Ursprünglich war geplant worden, dass das Restaurant im Feuerschiff zur Saison genutzt werden könnte. Die Sabotage hat das zunichte gemacht. „Das Restaurant wird in diesem Jahr nicht mehr öffnen“, so Buß. Mit den Pächtern sei abgesprochen worden, dass eine Eröffnung im April kommenden Jahres stattfinden soll. Die Pacht müsse bis dahin nicht gezahlt werden. „Wir haben seit August 2019 keine Einnahmen mehr, die Betriebskosten laufen aber ja weiter“, sagte der Vereinsvorsitzende. Ab dem 1. Oktober hätten eigentlich zumindest wieder Trauungen an Bord möglich sein sollen. „Wir haben sehr viele Anfragen.“ Montagabend teilte Buß nach Gesprächen mit der Werft mit, dass das doch nicht gehen werde. Auch würden ständig Touristen anfragen, ob sie das Schiff besuchen könnten. „Es sind viel mehr Gäste in Emden“, beobachtet er.
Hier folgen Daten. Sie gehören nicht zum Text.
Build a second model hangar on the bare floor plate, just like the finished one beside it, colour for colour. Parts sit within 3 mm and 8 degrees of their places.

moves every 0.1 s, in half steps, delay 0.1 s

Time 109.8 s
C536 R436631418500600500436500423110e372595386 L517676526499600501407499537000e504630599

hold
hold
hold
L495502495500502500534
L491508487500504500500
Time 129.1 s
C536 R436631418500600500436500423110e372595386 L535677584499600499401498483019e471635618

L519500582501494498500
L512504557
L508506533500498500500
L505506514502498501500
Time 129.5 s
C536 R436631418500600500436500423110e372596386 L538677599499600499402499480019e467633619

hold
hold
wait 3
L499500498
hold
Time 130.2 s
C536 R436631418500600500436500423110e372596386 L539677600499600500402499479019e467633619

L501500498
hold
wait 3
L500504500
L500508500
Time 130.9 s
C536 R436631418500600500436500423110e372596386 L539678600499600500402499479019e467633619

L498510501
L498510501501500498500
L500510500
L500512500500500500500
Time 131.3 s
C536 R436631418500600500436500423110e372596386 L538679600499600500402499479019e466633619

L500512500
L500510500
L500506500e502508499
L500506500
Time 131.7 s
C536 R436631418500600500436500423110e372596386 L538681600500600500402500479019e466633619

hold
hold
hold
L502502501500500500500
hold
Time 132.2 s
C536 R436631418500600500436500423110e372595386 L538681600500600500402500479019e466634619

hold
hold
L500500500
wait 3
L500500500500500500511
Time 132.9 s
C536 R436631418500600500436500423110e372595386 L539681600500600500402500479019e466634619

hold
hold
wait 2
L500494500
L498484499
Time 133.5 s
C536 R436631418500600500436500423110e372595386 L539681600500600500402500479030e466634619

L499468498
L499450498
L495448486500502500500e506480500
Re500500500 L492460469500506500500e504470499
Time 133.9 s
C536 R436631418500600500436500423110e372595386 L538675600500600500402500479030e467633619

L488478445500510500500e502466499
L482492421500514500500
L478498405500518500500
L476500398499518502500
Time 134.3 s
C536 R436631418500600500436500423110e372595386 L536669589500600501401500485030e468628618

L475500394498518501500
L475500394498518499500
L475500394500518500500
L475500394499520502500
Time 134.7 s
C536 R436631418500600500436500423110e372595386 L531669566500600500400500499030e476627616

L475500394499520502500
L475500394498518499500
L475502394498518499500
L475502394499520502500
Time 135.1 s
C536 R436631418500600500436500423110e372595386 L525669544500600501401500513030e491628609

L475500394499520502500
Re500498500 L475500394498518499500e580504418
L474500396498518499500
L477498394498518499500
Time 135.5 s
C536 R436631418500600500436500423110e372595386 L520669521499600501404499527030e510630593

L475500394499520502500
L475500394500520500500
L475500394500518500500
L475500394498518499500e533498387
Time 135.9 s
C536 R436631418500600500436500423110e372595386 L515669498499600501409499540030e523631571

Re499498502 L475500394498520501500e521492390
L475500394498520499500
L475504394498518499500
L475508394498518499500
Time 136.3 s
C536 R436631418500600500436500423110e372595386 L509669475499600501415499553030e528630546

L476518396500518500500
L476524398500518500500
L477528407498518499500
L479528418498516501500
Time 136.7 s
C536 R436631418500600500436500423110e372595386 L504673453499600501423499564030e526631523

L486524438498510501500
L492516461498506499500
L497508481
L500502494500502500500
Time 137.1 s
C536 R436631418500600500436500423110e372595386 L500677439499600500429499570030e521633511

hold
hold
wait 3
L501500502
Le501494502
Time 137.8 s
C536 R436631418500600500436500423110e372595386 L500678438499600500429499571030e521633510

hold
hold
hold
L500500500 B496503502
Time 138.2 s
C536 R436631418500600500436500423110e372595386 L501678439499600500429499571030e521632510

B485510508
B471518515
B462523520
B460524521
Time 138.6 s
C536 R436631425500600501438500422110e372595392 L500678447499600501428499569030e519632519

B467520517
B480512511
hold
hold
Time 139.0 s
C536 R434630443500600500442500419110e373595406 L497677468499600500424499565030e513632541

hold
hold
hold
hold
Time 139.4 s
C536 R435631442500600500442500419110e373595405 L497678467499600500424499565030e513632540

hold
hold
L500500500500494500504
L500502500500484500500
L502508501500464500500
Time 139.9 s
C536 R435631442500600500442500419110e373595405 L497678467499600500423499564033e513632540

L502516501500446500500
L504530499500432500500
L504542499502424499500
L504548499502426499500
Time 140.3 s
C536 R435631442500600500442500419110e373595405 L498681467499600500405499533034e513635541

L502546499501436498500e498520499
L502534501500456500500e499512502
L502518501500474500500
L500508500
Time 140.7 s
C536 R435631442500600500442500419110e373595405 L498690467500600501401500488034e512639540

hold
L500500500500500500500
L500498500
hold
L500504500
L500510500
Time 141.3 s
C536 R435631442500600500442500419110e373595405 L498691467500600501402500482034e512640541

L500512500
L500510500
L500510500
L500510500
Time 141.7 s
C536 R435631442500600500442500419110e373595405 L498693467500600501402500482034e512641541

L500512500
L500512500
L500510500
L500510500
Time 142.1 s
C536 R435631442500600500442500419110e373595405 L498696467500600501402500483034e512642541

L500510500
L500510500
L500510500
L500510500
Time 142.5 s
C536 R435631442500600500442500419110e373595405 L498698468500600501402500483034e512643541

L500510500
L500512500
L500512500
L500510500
Doch weiterhin dürfen sie nicht an Bord. „Das sind schon Verluste.“ Bis zu 8000 Besucher im Jahr zählt das Museumsschiff sonst.

Wenn auf der Werft alles repariert sei und das Schiff alle neuen Bundes-Bedingungen zum Brandschutz erfülle, sei eine Ausfahrt mit Vereinsmitglieder für Mitte Oktober angedacht, erklärte Buß. Der Verein sei - trotz der vielen Arbeiten, die die aktiven Mitglieder leisteten - nicht geschrumpft, sondern noch gewachsen. Jetzt seien 171 Männer und Frauen gemeldet. Am Montag werkelte die Deckscrew fleißig, um vorbereitende Arbeiten für den Werftaufenthalt zu erledigen. Der Innenausbau ist noch nicht abgeschlossen, das Museum noch nicht wieder voll eingerichtet. Mehrfach die Woche würden sich Arbeitstrupps an Bord treffen. Seit der Sabotage schauten Mitglieder täglich außen am und innen im Schiff nach dem Rechten. „Wir haben neue Sicherheitskriterien eingeführt, die wir aber natürlich nicht bekannt geben wollen“, so Buß.